Cytotoxic and apoptotic effects of toremifene-diethylenetriamine pentaacetic acid (TOR-DTPA), formed by conjugation of TOR and DTPA, on the MCF-7 cell line were evaluated. TOR-DTPA was synthesized and qualified via gas chromatography-mass spectrometry system, thin layer chromatography, and high performance liquid chromatography methods. To screen the biological properties of TOR-DTPA at determined concentrations, our ongoing effort was to evaluate apoptotic and cytotoxic effects on the MCF-7 cell line. Trypan blue dye exclusion test, XTT, ELISA, and TUNEL assays were utilized to evaluate cytotoxicity and apoptosis. TOR-DTPA has no cytotoxic and limited apoptotic effect on the MCF-7 cell line according to the results of in vitro studies. It is concluded that the lack of obvious apoptotic and cytotoxic effects allows the already proposed ligand, TOR-DTPA, to be improved as a novel hydrophilic ligand for breast imaging.

A perspective on 99mTc and 125/131I labeled receptor targeted compounds and their in vitro/in vivo affinities

A large number of radiolabeled compounds have been studied to identify their potential as diagnostic and therapeutic tools in different cancer types. We reviewed several of our studies to give a perspective on 99mTc and 125/131I labeled receptor targeted compounds which are estrogen receptor targeted, anti estrogen receptor targeted, opioid receptor targeted and receptor-binding peptide and their bioaffinities by using in vitro/in vivo methods.

PLGA encapsulation effect on Bioquin-HMPAO: radiolabeling and in vitro behaviour on brain and lung cancer cells

Bioquin-HMPAO (BH) was previously investigated as a novel brain imaging agent by in vivo biodistribution studies. Present studies are carried out to explore radiolabeling and in vitro behaviour evaluation of poly (lactic-co-glycolic acid) (PLGA) encapsulated BH nanocapsules (BH-PLGA NCs). BH-PLGA NCs were characterized utilizing dynamic light scattering and scanning electron microscope. Encapsulation effect on radiolabeling with 99mTc was examined by stability and lipophilicity studies and effect on in vitro behaviour of 99mTc-BH was evaluated by incorporation studies on DAOY, U87-MG and A549 cells. It is observed that PLGA encapsulation has a positive and reinforcement effect.
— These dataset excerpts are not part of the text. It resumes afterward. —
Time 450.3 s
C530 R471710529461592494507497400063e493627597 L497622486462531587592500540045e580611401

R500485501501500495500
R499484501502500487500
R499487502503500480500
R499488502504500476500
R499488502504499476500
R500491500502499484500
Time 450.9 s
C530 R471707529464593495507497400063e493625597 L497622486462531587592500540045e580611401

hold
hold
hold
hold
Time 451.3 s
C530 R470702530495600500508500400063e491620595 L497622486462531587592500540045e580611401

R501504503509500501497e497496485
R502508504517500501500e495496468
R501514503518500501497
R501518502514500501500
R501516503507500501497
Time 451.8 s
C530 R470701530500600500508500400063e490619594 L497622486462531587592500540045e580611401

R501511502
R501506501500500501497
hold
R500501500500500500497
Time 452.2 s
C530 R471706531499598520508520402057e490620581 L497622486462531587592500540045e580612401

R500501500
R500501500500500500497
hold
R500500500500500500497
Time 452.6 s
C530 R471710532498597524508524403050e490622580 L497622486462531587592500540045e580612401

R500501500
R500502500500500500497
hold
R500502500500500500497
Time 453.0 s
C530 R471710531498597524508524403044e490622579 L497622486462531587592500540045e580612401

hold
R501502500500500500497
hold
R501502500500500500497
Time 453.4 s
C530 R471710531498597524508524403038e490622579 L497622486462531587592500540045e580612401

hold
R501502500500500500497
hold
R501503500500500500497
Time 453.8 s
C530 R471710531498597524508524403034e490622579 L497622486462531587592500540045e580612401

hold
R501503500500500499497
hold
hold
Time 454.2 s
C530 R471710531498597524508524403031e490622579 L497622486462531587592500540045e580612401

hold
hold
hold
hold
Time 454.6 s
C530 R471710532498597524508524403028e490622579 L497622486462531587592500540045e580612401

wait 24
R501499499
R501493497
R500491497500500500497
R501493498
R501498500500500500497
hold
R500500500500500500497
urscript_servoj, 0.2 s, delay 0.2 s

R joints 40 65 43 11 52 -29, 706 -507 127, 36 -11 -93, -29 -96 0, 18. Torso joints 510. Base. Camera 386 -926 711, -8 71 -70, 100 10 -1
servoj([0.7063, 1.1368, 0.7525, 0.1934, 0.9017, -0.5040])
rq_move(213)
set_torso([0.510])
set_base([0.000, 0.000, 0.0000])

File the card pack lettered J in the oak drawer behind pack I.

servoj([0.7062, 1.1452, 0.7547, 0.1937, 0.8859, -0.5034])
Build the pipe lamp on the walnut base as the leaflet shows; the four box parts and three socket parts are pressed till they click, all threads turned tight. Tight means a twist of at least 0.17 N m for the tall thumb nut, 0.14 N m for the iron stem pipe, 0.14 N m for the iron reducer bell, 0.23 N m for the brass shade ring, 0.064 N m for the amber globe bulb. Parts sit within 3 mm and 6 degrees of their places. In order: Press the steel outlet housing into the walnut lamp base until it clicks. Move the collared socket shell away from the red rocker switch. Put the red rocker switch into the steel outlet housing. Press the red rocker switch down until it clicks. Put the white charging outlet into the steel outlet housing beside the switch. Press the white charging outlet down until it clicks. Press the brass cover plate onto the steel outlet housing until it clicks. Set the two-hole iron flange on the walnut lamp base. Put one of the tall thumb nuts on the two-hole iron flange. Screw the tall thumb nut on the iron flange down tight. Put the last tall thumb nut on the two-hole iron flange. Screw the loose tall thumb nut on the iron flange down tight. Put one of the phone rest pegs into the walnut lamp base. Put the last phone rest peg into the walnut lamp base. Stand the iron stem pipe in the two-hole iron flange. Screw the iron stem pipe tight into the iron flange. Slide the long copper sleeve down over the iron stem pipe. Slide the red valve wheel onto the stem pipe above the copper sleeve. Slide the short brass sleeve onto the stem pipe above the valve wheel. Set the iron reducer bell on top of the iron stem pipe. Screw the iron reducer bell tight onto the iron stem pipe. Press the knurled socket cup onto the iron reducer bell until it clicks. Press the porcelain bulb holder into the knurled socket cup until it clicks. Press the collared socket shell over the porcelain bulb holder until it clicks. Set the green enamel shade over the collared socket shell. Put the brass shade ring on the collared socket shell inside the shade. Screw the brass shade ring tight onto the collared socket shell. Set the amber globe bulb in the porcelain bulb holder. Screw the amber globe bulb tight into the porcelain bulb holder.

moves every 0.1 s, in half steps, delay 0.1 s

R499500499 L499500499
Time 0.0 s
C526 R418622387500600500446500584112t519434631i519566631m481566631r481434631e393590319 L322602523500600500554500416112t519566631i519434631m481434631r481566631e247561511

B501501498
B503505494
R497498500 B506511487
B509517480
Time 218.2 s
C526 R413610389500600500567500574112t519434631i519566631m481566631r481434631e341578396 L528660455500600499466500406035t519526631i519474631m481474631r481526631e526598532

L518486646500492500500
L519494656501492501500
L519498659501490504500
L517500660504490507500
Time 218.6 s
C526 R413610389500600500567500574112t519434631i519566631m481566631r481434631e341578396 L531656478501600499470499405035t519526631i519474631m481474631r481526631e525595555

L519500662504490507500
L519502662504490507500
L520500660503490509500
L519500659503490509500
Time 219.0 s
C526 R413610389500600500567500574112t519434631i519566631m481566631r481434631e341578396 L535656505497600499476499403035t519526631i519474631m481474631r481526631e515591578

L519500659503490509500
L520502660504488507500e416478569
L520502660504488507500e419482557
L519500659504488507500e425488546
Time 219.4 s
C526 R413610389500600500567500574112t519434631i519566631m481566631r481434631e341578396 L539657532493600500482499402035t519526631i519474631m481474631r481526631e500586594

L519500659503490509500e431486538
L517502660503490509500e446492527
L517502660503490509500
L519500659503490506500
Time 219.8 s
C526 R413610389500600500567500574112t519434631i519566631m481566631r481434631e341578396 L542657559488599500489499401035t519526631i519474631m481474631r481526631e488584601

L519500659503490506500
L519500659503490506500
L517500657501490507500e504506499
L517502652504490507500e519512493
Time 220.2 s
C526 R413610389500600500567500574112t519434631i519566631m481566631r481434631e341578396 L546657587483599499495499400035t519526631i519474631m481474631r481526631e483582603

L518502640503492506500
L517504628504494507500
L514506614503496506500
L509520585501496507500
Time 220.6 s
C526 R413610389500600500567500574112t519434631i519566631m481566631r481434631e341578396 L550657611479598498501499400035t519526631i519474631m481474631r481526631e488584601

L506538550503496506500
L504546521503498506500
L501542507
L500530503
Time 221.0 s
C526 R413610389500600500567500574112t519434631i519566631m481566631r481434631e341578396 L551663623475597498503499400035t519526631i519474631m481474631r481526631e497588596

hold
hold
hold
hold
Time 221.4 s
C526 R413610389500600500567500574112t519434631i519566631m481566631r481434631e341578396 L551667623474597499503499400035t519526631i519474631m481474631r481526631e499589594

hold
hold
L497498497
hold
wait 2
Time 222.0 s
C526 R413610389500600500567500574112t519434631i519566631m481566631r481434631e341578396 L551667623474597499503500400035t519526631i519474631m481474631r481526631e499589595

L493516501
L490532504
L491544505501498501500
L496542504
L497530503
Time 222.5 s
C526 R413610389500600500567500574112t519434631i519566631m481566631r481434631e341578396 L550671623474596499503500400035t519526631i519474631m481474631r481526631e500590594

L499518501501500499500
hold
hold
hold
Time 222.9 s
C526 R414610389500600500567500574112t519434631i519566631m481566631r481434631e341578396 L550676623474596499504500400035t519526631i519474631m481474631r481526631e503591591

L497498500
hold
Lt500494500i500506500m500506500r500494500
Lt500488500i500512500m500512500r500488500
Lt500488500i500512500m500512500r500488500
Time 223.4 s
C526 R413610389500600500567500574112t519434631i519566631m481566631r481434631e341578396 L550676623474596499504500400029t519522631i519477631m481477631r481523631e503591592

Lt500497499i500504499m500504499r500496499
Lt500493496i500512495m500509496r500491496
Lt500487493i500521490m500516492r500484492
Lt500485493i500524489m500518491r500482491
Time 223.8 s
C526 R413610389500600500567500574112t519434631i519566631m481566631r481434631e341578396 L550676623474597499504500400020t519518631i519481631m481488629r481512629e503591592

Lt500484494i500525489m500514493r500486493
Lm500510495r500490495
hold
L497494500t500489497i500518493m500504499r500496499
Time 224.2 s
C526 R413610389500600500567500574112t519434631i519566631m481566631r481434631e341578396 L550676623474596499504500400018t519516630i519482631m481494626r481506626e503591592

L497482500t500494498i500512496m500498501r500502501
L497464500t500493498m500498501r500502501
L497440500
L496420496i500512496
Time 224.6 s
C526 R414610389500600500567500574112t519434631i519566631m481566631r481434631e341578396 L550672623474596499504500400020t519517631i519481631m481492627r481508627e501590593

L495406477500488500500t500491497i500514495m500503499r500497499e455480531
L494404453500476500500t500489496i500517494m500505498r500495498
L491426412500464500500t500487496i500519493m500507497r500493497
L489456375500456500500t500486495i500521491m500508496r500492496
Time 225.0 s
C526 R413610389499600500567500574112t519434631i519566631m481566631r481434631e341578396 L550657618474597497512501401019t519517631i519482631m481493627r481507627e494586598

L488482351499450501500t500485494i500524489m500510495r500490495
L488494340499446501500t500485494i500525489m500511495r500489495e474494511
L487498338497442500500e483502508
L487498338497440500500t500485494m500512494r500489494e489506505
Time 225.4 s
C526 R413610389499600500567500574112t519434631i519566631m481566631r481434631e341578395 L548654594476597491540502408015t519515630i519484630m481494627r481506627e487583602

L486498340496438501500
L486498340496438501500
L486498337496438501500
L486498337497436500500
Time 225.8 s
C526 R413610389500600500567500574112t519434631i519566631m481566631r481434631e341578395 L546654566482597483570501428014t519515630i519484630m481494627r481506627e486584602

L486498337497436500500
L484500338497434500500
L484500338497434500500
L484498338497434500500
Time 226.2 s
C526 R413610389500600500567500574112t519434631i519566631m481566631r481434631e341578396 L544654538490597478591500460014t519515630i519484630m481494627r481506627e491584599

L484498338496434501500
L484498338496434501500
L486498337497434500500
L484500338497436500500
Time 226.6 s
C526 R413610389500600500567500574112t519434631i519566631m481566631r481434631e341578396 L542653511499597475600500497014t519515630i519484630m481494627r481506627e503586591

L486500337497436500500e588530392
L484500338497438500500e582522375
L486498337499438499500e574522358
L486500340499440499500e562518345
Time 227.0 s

PLGA encapsulation and radioiodination of indole-3-carbinol: investigation of anticancerogenic effects against MCF7, Caco2 and PC3 cells by in vitro assays

Encapsulation with PLGA of I3C and radioiodination have been performed. Anticancerogenic effects of I3C and I3C-PLGA have been investigated utilizing in vitro methods on breast adenocarcinoma epithelial (MCF7), colon adenocarcinoma epithelial (Caco2), prostate carcinoma epithelial (PC3) cells. Characterization of I3C-PLGA have been performed with DLS method and SEM analysis. I3C and I3C-PLGA compounds have been radiolabeled in high yields with 131I which is widely used for diagnosis and treatment in Nuclear Medicine. All experimental results demonstrated that radioiodinated compounds are promising in order to be used in Nuclear Medicine as well as present study contributed previously reported studies.